Tout cela a engendré une immense confusion chez les retraités de l’agriculture, beaucoup de frustration et un sentiment d’abandon, alors qu’il fallait au contraire redonner de l’attractivité aux carrières agricoles.

Celles-ci doivent désormais être pensées d’un point de vue structurel. S’il a fallu, par le passé, compenser des défauts de cotisations, il faut maintenant un système juste et adapté afin d’éviter que les aléas, inhérents au travail avec le vivant, ne pénalisent la sortie d’activité.

Nous sommes à la croisée des chemins, entre les calculs en points et les calculs en trimestres, pour des travailleurs qui relèvent souvent simultanément de plusieurs régimes et qui se perdent dans ces méandres mathématiques.

Nous atteignons les limites du système en constatant que les retraités de l’agriculture ayant obtenu une retraite complète pour pénibilité ou handicap, donc des points supplémentaires liés à leur situation de santé, ne sont pas éligibles aux dispositions de la loi Chassaigne, qui exigent une carrière complète calculée en trimestres.

Monsieur le ministre, je me permets donc d’attirer votre attention sur la situation de ces exploitants.
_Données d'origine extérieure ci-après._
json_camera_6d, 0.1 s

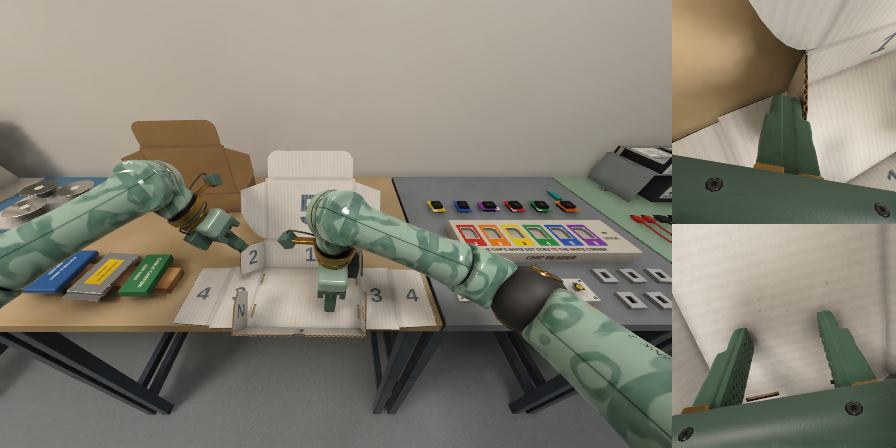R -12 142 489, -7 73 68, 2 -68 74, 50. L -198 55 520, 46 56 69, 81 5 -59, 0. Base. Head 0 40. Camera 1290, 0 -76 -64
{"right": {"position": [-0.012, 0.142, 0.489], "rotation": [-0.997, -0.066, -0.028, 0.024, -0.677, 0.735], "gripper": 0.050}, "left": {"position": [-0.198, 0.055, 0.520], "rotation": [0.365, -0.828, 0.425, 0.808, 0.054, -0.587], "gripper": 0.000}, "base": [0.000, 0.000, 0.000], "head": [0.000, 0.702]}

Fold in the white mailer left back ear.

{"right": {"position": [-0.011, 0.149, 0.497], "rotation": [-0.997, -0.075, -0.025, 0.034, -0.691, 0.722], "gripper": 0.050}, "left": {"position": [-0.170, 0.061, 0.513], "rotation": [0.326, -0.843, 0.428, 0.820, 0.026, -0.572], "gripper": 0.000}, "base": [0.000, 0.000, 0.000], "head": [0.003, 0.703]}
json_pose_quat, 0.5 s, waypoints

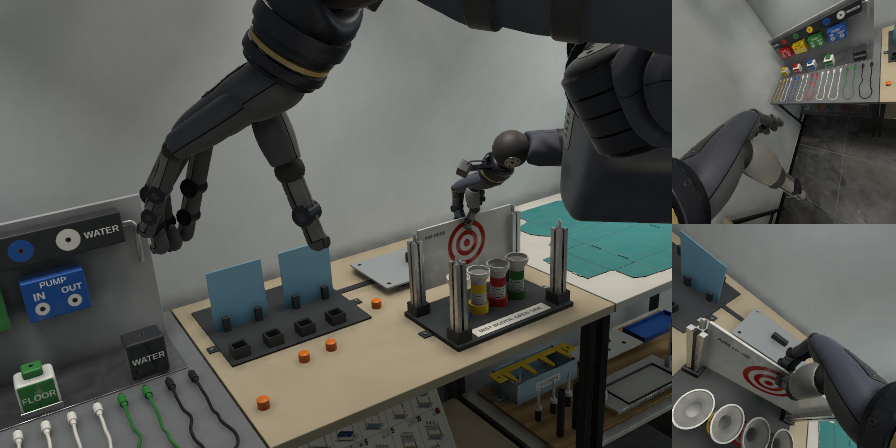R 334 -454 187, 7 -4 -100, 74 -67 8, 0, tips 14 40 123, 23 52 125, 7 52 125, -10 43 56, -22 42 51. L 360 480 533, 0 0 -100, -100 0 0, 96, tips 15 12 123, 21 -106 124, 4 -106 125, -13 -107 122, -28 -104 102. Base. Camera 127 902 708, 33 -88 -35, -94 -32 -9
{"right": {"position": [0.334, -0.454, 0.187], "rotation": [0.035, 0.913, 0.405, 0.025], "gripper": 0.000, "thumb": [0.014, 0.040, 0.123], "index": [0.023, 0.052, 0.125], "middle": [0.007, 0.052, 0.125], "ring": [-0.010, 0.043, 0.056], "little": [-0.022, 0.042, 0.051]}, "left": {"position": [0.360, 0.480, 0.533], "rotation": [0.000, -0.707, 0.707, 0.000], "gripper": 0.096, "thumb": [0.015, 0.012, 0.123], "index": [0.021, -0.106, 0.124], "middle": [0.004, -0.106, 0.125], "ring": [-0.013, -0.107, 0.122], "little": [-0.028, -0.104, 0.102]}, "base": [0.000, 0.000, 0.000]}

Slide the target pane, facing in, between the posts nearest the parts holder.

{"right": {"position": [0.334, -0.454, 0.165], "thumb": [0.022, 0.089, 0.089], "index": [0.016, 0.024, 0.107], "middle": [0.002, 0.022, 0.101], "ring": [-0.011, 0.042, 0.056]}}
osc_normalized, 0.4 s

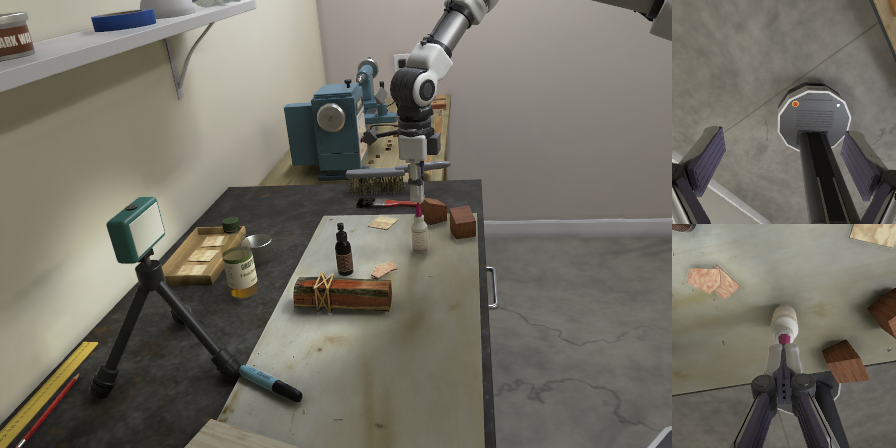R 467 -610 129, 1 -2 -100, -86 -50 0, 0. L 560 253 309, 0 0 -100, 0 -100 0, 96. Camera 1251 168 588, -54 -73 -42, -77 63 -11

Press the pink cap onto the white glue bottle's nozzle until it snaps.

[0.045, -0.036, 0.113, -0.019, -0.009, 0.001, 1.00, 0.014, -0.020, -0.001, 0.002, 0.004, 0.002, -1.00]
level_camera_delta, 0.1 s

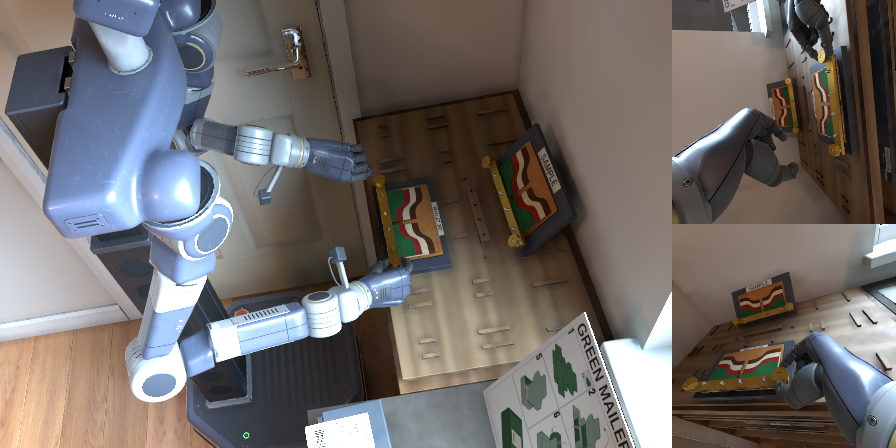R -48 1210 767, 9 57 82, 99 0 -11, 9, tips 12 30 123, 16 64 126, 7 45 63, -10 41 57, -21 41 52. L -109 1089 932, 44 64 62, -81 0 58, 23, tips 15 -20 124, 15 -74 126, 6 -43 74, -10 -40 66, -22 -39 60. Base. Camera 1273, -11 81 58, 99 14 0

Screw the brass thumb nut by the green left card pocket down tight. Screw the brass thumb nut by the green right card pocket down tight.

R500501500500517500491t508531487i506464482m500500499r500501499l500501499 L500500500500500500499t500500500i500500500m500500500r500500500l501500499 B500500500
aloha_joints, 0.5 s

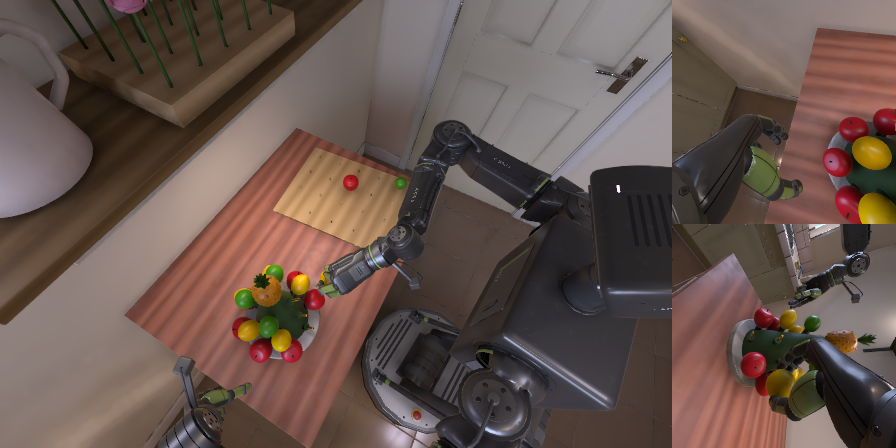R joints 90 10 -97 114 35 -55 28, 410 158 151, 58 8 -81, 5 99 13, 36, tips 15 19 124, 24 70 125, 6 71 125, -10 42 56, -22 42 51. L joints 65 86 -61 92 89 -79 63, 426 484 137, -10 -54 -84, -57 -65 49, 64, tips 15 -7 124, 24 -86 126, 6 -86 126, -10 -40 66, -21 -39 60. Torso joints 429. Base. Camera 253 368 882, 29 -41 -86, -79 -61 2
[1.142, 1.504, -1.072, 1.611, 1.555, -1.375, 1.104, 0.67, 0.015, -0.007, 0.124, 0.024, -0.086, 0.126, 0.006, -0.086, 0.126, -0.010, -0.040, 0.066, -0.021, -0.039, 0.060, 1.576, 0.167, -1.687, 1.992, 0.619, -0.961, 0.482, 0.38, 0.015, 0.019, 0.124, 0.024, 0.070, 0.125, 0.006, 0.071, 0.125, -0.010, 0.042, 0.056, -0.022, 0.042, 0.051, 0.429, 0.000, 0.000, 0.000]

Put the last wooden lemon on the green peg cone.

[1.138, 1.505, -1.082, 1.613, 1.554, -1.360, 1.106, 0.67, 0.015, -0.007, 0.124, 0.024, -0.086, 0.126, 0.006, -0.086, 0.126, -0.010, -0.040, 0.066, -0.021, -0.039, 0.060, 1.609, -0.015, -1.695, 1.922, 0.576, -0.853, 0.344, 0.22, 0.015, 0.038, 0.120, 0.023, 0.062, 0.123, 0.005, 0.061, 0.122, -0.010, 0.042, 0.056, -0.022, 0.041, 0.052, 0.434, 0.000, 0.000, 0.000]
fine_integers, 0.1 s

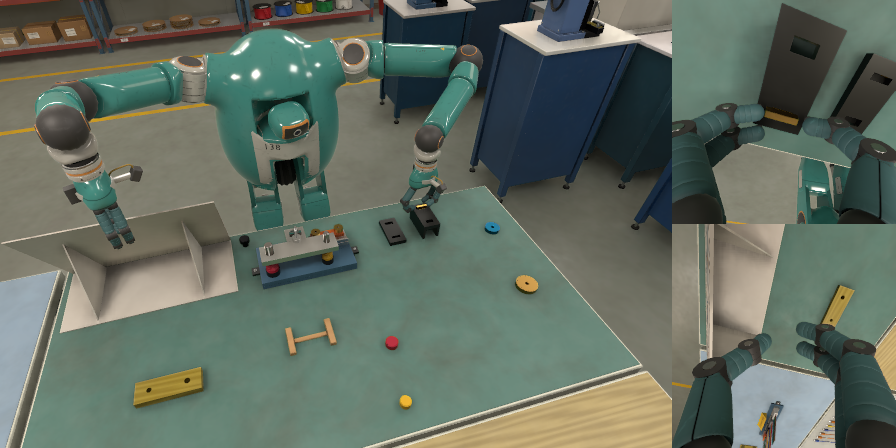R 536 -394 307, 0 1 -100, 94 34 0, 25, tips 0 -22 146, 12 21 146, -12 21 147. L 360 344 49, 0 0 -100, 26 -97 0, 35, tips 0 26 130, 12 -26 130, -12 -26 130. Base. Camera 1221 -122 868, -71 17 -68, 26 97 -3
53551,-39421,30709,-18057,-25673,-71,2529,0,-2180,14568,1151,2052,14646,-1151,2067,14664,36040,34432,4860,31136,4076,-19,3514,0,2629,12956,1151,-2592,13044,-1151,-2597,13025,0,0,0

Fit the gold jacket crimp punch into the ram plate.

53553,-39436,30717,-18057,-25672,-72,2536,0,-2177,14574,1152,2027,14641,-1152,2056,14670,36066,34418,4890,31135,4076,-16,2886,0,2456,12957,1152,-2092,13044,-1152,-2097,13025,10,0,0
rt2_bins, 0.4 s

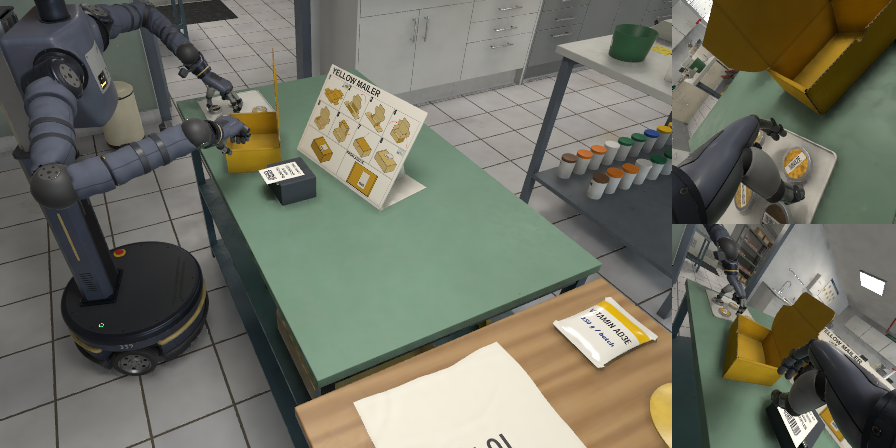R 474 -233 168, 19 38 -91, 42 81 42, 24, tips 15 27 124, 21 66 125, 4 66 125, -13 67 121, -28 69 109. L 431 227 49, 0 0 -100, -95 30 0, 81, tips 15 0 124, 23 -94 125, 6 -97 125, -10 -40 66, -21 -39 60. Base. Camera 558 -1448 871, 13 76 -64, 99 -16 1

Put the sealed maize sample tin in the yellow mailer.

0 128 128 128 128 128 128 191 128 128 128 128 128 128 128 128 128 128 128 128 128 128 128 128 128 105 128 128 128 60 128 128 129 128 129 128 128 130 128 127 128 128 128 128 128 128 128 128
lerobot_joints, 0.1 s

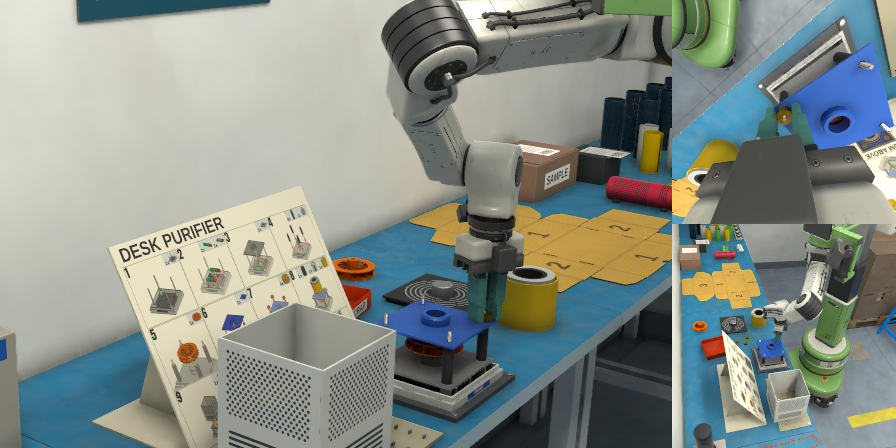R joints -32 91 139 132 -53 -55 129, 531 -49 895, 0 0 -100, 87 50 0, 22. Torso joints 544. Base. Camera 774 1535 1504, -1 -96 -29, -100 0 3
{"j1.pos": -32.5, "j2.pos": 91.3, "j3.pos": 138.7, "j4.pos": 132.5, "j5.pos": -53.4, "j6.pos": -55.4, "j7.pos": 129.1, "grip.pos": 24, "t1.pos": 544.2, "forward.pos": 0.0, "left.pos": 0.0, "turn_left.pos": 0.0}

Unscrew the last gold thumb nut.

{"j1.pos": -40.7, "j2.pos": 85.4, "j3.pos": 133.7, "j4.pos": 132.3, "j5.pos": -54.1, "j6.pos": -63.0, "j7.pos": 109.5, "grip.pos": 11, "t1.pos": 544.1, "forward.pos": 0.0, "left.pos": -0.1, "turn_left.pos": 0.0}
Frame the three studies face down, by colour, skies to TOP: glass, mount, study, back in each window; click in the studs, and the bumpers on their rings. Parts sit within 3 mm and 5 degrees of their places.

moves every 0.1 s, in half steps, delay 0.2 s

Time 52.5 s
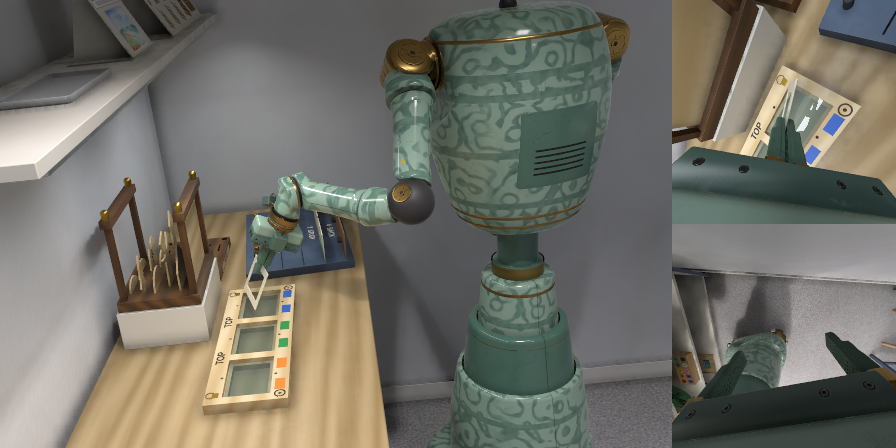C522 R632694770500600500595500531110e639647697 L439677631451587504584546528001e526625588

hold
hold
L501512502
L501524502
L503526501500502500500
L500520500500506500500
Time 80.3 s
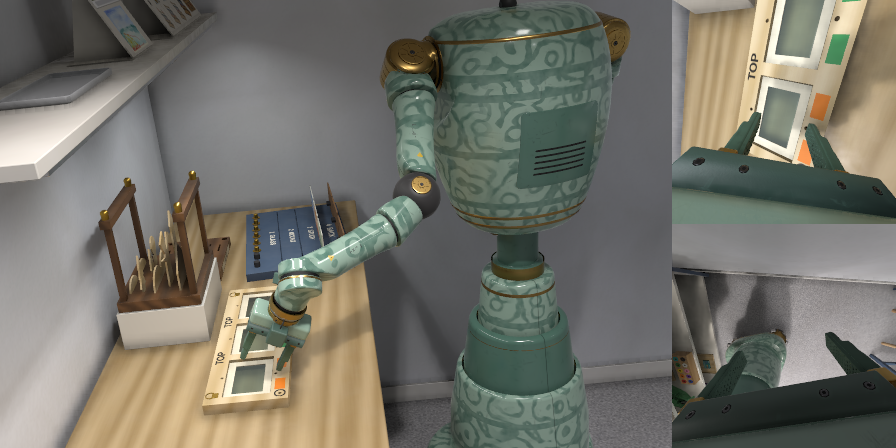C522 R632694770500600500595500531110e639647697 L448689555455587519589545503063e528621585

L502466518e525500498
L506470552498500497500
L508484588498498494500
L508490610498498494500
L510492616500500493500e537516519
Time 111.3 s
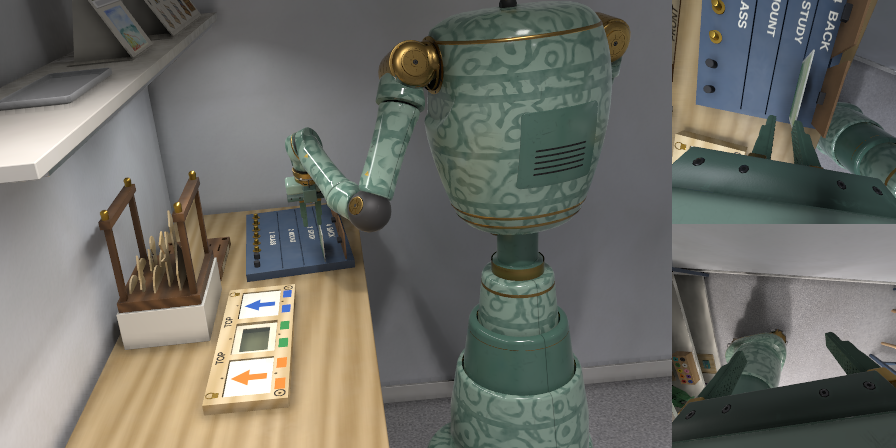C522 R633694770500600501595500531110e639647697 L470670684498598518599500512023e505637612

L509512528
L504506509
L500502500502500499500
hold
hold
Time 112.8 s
Il y a un besoin urgent de réforme et nous sommes à votre disposition pour y travailler ensemble, notamment lors de l’examen du prochain projet de loi de financement rectificative de la sécurité sociale.

Je vous confirme notre plein et entier soutien au vote conforme d’un texte qui permet tout simplement de prouver à nos agriculteurs que nous les considérons comme des chefs d’entreprise comme les autres. Ce n’est que justice et il est grand temps ! (Applaudissements sur les travées du groupe UC et sur des travées du groupe Les Républicains – M. Bernard Buis applaudit également.)

Mme la présidente. La parole est à M. Henri Cabanel.

M. Henri Cabanel. Madame la présidente, monsieur le ministre, mes chers collègues, onze ans ! Voilà onze ans que la profession attend un signe fort, à savoir le passage aux vingt-cinq meilleures années pour le calcul des retraites des non-salariés agricoles.

La présente proposition de loi n’est donc que la réparation d’une injustice que la profession dénonce depuis des décennies. À ce titre, elle est essentielle.

Alors que le régime général s’applique à l’ensemble des salariés et des indépendants, les agriculteurs non-salariés, c’est-à-dire les chefs d’exploitation, les collaborateurs d’exploitation, leurs conjoints ou les aides familiaux, se voient appliquer un calcul portant sur l’intégralité de leur carrière.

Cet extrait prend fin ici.